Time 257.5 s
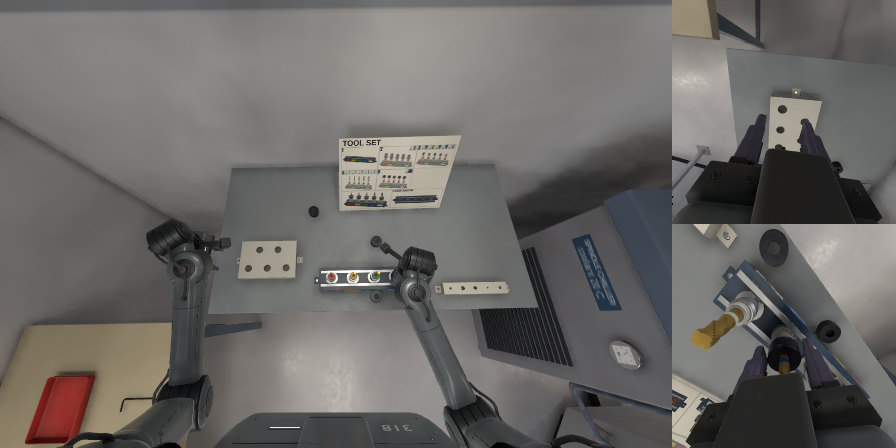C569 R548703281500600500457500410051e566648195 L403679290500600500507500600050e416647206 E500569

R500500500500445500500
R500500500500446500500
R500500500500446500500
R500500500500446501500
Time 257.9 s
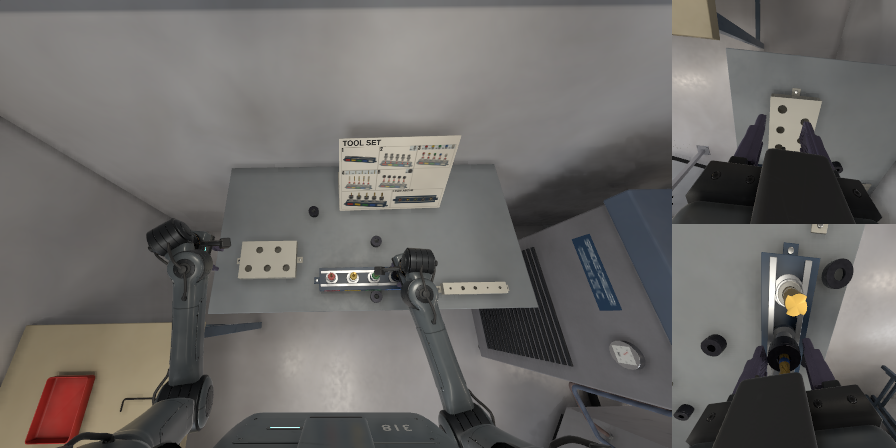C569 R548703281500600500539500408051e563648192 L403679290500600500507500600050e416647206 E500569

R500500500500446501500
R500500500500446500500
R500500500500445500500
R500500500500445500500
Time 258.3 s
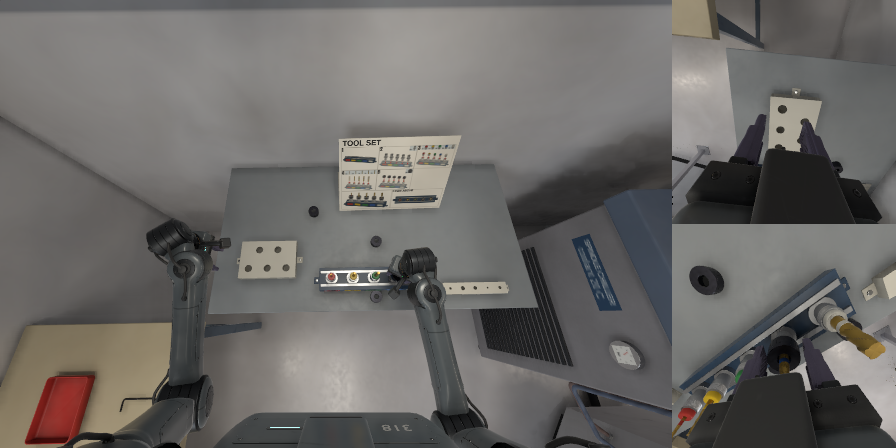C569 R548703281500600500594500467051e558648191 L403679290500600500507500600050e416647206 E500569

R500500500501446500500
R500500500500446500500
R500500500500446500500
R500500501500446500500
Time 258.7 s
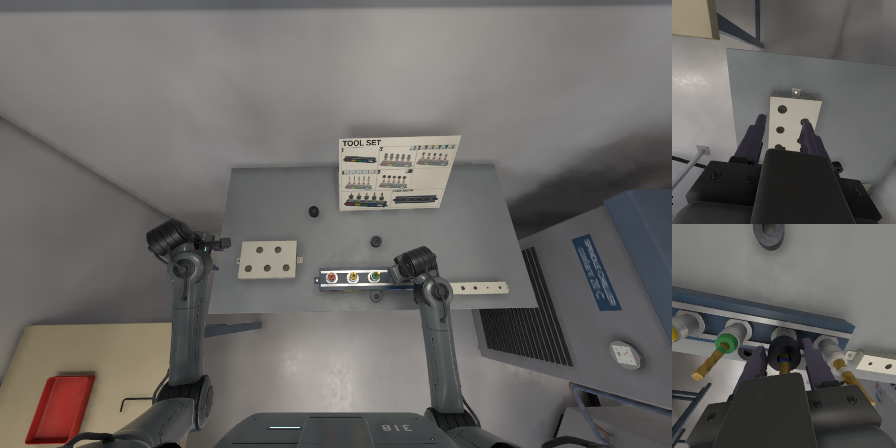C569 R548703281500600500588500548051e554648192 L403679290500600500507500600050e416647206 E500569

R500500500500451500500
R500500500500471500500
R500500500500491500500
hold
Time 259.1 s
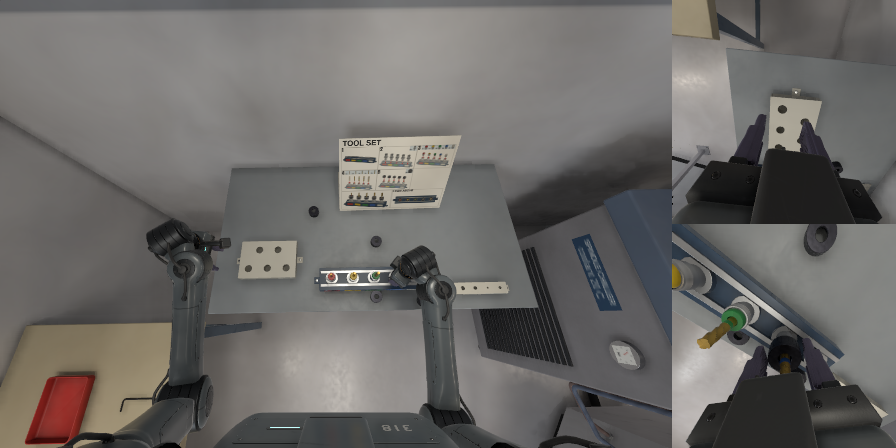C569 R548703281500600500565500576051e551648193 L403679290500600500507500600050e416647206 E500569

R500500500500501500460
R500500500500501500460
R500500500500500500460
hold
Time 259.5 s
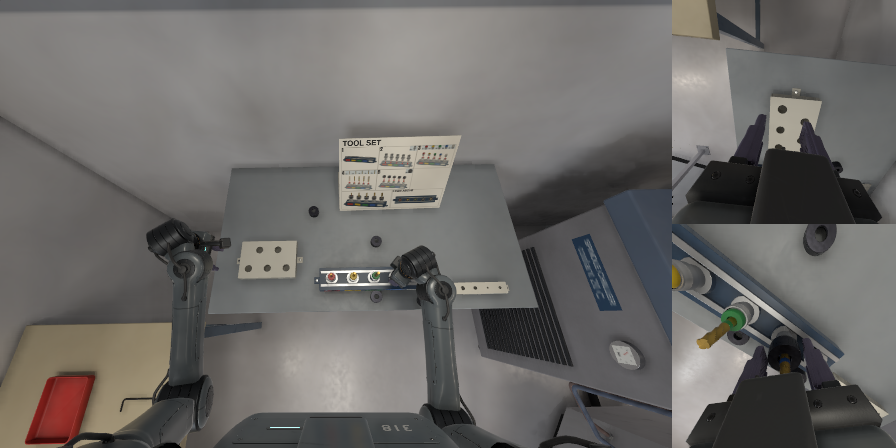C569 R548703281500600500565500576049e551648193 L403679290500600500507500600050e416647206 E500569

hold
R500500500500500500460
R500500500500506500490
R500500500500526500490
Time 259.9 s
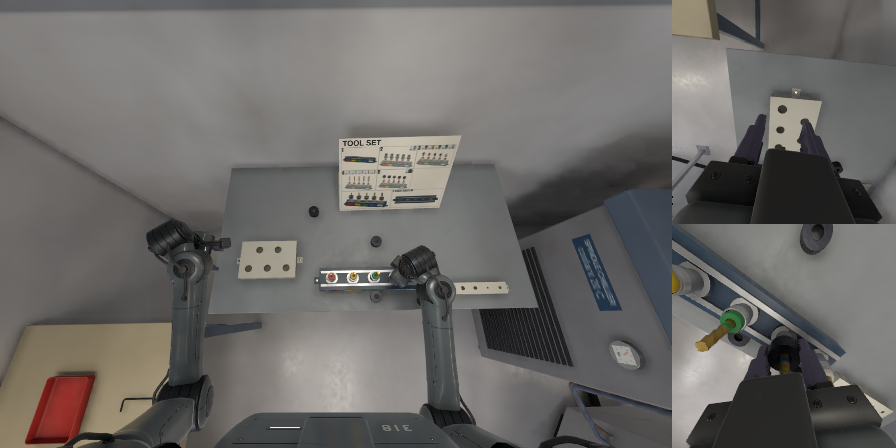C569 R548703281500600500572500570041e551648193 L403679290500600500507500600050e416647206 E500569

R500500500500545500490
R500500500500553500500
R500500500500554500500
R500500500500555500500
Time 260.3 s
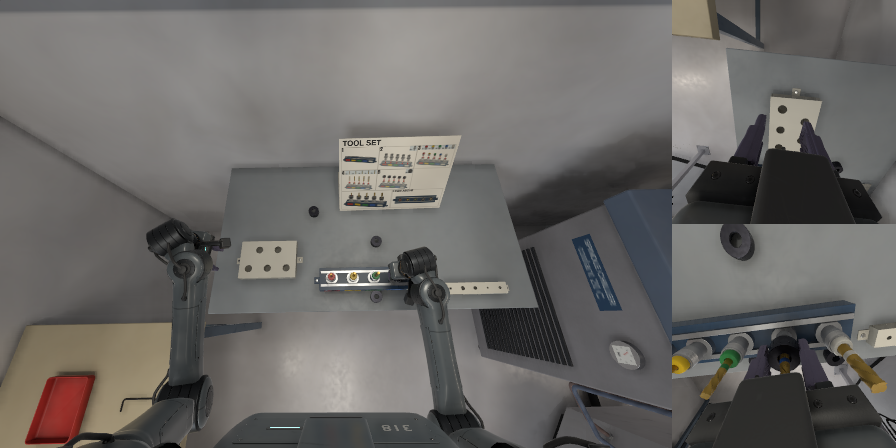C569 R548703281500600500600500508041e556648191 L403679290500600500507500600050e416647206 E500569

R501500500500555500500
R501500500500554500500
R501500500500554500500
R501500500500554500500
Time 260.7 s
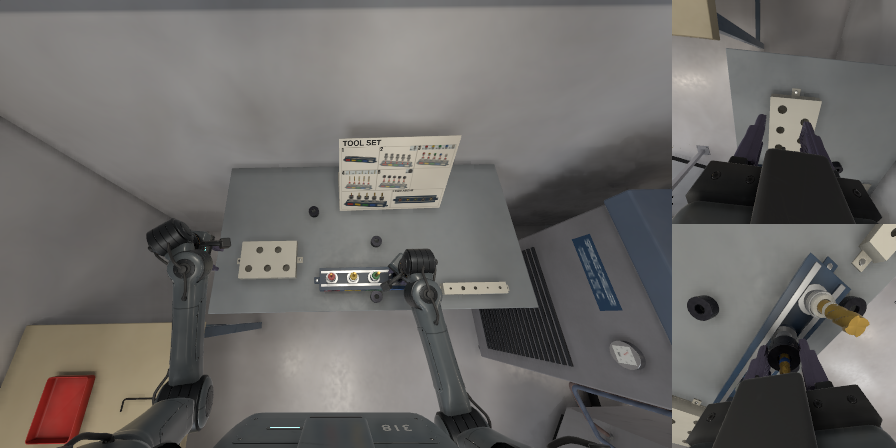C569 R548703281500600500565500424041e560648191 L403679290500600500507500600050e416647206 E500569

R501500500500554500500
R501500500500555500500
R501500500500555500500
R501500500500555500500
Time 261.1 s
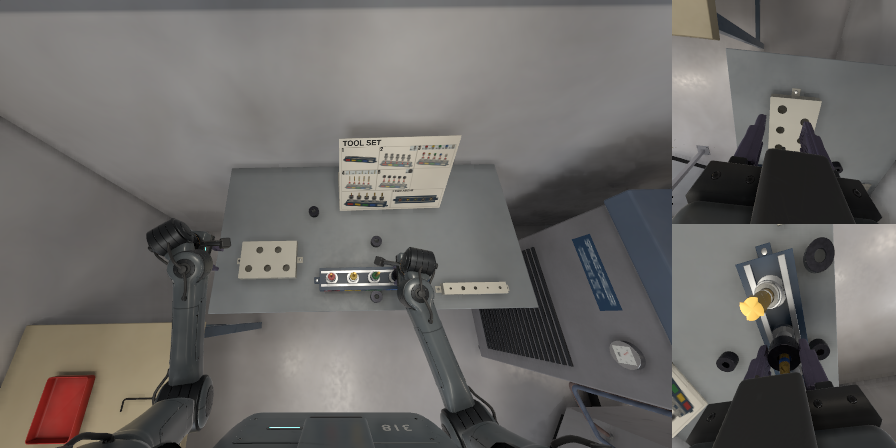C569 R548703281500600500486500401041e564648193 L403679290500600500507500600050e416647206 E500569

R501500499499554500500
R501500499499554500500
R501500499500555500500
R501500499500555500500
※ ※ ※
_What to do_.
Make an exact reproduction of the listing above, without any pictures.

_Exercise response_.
Time 257.5 s
C569 R548703281500600500457500410051e566648195 L403679290500600500507500600050e416647206 E500569

R500500500500445500500
R500500500500446500500
R500500500500446500500
R500500500500446501500
Time 257.9 s
C569 R548703281500600500539500408051e563648192 L403679290500600500507500600050e416647206 E500569

R500500500500446501500
R500500500500446500500
R500500500500445500500
R500500500500445500500
Time 258.3 s
C569 R548703281500600500594500467051e558648191 L403679290500600500507500600050e416647206 E500569

R500500500501446500500
R500500500500446500500
R500500500500446500500
R500500501500446500500
Time 258.7 s
C569 R548703281500600500588500548051e554648192 L403679290500600500507500600050e416647206 E500569

R500500500500451500500
R500500500500471500500
R500500500500491500500
hold
Time 259.1 s
C569 R548703281500600500565500576051e551648193 L403679290500600500507500600050e416647206 E500569

R500500500500501500460
R500500500500501500460
R500500500500500500460
hold
Time 259.5 s
C569 R548703281500600500565500576049e551648193 L403679290500600500507500600050e416647206 E500569

hold
R500500500500500500460
R500500500500506500490
R500500500500526500490
Time 259.9 s
C569 R548703281500600500572500570041e551648193 L403679290500600500507500600050e416647206 E500569

R500500500500545500490
R500500500500553500500
R500500500500554500500
R500500500500555500500
Time 260.3 s
C569 R548703281500600500600500508041e556648191 L403679290500600500507500600050e416647206 E500569

R501500500500555500500
R501500500500554500500
R501500500500554500500
R501500500500554500500
Time 260.7 s
C569 R548703281500600500565500424041e560648191 L403679290500600500507500600050e416647206 E500569

R501500500500554500500
R501500500500555500500
R501500500500555500500
R501500500500555500500
Time 261.1 s
C569 R548703281500600500486500401041e564648193 L403679290500600500507500600050e416647206 E500569

R501500499499554500500
R501500499499554500500
R501500499500555500500
R501500499500555500500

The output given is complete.